Creating a full vs. reduced model with one explanatory variable-CodePudding

I am attempting to create a Cox proportional hazards model with only one explanatory variable. To perform a likelihood ratio test, I know I need a full and reduced model. I also know that a full model would be a separate mean for each group, and a reduced model would use an overall mean for the whole data set. How can I ensure I am setting this up properly in R? In this model z is 1 if the patient had heart surgery, and z is 0 otherwise

I have:

model<-coxph(Surv(time,delta)~z,method='breslow',data=heartdata)

X.lr <- 2*(model$loglik[2]-model$loglik[1])

Does this achieve that? I get an answer I just want to know whether this makes a full vs. reduced model since I don't have other variables to use?

CodePudding user response：

In this case, this does work, but I think there's a better/more transparent solution using update() and anova() (I wasn't even aware that the log-likelihood component of coxph models included both the full and the null deviances).

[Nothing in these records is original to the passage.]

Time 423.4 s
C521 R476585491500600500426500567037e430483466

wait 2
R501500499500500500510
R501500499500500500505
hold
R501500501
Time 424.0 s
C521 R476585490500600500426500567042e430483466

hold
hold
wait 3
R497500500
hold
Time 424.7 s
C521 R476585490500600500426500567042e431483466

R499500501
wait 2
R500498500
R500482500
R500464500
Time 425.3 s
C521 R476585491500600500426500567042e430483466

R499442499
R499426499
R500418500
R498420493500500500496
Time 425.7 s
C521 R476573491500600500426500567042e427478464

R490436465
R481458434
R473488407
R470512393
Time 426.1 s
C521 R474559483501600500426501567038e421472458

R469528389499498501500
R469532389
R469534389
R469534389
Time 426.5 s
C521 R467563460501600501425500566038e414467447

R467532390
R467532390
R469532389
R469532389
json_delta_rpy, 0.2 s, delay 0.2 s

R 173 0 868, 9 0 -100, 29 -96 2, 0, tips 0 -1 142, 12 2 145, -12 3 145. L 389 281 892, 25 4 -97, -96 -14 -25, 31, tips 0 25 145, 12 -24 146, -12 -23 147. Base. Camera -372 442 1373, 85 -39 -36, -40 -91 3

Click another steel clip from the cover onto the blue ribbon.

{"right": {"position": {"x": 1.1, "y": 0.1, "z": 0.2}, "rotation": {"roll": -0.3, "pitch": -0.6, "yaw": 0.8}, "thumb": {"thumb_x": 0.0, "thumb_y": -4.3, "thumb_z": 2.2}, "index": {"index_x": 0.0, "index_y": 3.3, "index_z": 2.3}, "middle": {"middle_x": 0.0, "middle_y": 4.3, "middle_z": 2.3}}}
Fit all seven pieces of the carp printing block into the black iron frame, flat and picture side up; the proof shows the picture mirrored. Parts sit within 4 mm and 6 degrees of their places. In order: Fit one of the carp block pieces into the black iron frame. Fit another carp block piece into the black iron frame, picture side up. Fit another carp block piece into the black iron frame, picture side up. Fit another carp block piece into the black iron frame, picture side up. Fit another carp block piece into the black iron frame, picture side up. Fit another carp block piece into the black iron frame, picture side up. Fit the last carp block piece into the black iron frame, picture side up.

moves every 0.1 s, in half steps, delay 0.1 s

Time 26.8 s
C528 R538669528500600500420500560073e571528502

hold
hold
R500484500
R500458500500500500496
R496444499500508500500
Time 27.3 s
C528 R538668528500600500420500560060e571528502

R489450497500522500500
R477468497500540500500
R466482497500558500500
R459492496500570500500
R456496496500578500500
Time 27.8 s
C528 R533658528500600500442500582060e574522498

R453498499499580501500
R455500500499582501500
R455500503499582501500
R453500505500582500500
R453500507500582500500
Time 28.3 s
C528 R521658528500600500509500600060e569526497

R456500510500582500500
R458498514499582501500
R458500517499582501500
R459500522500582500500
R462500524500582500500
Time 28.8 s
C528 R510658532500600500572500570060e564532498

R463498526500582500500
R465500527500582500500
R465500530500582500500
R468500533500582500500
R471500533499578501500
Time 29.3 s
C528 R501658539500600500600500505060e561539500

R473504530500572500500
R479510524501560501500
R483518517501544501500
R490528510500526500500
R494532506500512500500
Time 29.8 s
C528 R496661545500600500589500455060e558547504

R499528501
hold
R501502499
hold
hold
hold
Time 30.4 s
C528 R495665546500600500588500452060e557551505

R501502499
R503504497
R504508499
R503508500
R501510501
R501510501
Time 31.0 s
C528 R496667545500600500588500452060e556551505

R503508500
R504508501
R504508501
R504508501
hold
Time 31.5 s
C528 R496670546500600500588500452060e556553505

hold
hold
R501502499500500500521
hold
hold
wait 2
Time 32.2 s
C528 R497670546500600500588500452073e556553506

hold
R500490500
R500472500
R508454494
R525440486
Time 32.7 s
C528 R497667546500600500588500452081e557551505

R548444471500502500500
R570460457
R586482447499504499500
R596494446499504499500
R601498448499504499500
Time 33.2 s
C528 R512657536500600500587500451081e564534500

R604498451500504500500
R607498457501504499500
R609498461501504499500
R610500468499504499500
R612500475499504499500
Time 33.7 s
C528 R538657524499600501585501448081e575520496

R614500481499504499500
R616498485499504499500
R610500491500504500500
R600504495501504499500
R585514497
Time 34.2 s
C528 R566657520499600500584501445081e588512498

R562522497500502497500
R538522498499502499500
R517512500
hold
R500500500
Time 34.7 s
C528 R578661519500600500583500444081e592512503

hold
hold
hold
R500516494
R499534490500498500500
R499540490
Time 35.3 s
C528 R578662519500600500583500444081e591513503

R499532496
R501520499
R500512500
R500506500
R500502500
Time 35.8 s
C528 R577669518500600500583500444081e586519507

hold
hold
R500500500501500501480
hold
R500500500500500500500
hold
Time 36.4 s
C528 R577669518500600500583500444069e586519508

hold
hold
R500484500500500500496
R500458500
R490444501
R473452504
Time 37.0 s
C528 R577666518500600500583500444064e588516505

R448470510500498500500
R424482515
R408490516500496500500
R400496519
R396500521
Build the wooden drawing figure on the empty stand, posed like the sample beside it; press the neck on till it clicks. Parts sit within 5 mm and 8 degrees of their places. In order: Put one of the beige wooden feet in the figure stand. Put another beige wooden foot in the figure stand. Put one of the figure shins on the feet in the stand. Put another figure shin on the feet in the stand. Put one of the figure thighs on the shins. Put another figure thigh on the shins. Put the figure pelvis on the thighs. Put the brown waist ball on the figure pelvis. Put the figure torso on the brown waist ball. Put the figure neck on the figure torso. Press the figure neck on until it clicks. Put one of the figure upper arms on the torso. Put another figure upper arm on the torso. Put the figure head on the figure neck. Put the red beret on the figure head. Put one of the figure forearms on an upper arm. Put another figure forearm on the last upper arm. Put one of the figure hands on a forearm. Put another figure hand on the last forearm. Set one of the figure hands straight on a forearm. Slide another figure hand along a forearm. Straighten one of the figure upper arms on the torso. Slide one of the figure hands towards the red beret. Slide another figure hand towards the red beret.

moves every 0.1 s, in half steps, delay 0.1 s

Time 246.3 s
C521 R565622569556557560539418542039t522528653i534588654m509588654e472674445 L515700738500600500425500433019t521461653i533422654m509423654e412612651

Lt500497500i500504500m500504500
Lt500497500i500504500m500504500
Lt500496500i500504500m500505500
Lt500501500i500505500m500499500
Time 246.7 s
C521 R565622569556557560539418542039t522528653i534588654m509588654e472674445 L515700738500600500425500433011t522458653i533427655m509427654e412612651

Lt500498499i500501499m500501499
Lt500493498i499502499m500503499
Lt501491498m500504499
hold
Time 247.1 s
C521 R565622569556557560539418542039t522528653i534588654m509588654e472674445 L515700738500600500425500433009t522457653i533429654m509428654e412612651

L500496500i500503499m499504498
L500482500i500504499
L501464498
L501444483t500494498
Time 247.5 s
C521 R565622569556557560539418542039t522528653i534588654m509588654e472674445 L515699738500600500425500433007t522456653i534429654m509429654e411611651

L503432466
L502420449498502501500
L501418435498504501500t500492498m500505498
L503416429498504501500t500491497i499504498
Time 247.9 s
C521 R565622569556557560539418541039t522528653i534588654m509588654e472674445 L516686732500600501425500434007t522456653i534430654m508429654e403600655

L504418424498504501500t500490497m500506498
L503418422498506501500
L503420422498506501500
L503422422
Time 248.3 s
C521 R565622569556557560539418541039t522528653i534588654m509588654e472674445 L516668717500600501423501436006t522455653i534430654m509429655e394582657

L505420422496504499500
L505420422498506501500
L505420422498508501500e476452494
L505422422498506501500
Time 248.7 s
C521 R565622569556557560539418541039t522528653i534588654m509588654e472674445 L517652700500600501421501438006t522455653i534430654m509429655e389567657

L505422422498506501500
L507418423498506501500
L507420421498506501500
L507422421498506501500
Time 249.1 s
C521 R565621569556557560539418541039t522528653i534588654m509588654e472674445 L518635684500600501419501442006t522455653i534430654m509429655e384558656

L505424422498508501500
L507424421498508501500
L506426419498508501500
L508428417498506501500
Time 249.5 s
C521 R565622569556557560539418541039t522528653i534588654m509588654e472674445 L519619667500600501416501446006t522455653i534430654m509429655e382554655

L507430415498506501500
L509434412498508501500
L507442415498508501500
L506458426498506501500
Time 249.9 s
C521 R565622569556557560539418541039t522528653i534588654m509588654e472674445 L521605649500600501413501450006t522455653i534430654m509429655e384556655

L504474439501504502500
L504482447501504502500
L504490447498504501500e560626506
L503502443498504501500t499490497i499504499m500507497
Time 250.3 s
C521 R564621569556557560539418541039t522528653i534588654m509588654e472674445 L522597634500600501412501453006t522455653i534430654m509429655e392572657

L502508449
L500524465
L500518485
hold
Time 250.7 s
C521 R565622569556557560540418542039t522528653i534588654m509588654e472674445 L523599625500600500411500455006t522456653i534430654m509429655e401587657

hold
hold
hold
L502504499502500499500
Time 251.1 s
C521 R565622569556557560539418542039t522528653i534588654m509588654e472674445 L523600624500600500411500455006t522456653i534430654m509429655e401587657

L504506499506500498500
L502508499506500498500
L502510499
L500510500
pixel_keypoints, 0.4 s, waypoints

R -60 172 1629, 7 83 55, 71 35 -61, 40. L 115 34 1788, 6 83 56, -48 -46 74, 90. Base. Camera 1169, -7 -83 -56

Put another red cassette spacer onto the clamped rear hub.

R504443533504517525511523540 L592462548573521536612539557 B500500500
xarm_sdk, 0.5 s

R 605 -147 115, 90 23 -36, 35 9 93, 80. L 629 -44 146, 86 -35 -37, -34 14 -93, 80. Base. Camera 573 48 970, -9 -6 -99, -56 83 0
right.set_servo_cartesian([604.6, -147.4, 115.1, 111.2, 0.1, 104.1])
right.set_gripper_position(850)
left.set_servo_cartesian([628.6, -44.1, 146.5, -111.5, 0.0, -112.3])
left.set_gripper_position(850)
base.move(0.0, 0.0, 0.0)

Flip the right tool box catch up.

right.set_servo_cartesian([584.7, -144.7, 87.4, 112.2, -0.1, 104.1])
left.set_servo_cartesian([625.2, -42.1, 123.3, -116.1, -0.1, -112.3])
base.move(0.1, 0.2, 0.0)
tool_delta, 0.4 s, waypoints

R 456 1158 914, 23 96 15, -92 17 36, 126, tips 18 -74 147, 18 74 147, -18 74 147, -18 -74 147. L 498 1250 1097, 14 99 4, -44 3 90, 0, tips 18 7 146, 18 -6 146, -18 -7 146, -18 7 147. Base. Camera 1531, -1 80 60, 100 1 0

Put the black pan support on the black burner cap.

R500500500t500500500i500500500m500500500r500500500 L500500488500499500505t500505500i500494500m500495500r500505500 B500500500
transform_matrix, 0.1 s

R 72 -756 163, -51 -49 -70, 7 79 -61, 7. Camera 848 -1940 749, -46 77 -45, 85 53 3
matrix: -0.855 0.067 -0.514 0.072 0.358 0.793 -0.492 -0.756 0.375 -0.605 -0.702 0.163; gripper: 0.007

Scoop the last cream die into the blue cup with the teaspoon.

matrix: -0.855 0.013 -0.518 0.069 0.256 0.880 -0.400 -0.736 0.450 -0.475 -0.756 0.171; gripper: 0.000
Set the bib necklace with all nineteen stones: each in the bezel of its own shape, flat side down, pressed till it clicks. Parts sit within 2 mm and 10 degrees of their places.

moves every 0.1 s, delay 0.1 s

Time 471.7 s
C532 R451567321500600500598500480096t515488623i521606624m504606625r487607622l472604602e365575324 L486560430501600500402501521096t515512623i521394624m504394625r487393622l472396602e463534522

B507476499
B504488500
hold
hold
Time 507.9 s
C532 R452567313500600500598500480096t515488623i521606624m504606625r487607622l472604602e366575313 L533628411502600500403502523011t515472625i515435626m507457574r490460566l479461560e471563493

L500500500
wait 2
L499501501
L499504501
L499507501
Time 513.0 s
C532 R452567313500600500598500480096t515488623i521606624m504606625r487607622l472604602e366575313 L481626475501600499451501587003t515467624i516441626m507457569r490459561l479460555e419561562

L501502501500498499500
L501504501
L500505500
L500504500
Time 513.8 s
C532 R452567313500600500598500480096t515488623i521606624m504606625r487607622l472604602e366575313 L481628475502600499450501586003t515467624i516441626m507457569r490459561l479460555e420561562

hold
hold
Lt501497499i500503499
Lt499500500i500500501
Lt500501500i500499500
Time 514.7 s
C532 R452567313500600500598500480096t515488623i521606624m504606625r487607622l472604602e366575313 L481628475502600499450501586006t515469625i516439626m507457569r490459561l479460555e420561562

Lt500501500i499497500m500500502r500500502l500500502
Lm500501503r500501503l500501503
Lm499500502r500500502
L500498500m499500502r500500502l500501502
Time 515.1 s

Using a built-in data set from the survival package:

## drop NAs so we are using the same data set for full & reduced models
lungna <- na.omit(lung)
## fit full model
m1 <- coxph(Surv(time, status) ~ ph.ecog, data=lungna)
## update model to fit intercept only (` ~ 1 ` replaces the RHS of the formula):
## ~ 1 means "intercept only" in R formula notation
m0 <- update(m1, . ~ 1)
## anova() runs a likelihood-ratio test
anova(m0,m1)

Results:

Analysis of Deviance Table
 Cox model: response is  Surv(time, status)
 Model 1: ~ 1
 Model 2: ~ ph.ecog
   loglik  Chisq Df P(>|Chi|)    
1 -508.12                        
2 -501.91 12.409  1 0.0004273 ***

You can confirm that 2*diff(m1$loglik) gives 12.409, the same value reported by anova() for the deviance ("Chisq") difference, and that pchisq(chisq_val, df = 1, lower.tail = FALSE) gives the reported p-value.